Selon la CEIS, si "les opérations de blanchiment d'argent sont traditionnellement associées aux paradis fiscaux (...), le pays le plus recherché par les cybercriminels n'apparaît sur aucune liste noire de l'OCDE". Et pour cause ! Il s'agit des Etats-Unis. Ou plus précisément d'une quinzaine de ses Etats dont la législation très permissive favorise le développement de la cybercriminalité. Les auteurs de ce livre blanc pointent notamment du doigt les plus libéraux d'entre eux : le Delaware, la Californie, la Floride et l'Etat de New York.

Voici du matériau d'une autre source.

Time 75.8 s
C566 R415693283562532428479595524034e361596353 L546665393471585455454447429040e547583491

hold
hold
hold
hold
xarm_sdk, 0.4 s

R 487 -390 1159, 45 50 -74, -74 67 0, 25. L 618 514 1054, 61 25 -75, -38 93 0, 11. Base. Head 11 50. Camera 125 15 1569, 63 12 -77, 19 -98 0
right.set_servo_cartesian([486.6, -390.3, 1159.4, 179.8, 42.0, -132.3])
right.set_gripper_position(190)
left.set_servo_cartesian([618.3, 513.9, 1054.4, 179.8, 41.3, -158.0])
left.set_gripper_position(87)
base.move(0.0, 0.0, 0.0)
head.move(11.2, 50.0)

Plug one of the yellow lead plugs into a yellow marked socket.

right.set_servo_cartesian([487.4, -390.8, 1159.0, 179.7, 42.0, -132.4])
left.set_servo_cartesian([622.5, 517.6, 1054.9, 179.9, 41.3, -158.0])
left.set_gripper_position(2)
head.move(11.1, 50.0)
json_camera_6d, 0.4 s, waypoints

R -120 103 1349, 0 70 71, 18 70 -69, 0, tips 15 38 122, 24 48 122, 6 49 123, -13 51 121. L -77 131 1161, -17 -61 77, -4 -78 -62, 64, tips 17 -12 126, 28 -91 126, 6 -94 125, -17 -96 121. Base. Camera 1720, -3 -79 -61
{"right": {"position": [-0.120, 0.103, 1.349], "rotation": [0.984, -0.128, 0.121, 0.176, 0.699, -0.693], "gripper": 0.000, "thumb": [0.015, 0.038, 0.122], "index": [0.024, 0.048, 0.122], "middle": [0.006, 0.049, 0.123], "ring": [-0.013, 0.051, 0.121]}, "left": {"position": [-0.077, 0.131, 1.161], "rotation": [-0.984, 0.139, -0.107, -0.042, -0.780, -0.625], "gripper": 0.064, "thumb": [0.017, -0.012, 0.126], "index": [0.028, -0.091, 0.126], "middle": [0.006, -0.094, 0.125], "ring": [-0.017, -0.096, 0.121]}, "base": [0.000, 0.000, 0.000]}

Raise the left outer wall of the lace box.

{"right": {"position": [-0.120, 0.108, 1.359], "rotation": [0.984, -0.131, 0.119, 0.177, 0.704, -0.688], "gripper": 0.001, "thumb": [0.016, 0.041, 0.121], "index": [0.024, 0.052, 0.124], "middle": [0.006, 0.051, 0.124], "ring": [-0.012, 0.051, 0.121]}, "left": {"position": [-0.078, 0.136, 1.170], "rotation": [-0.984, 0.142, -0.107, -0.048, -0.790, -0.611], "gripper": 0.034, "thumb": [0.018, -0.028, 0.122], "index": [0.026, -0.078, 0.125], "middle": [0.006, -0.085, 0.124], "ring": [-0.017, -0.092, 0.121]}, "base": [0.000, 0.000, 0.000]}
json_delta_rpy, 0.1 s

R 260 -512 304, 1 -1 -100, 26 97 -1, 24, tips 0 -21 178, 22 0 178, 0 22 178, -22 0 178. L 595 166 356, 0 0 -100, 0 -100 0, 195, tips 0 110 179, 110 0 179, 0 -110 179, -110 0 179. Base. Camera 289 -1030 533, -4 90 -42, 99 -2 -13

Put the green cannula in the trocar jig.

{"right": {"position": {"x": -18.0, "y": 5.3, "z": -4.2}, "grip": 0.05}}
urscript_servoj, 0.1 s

Les textes qui y encadrent la création de sociétés à "responsabilité limitée" offrent aux "hackers" et autres spécialistes du piratage informatiques une liberté très appréciable :"n'importe quelle personne, résidant hors des ou aux Etats-Unis, peut créer sa propre société en 24 heures sur Internet. Il suffit de remplir un formulaire. La création d'une société au Delaware coûte ainsi 129 dollars", souligne la CEIS.

Selon le rapport, "ces sociétés écrans sont légalement enregistrées par un agent sur place qui n'est astreint à aucune responsabilité, que ce soit en termes de surveillance d'éventuelles activités illicites ou de signalement aux autorités en cas de soupçons". Les experts de la CEIS ont recensé quatorze Etats dans lesquels ces sociétés fictives sont autorisées à garder secret le nom de leurs membres ou propriétaires. 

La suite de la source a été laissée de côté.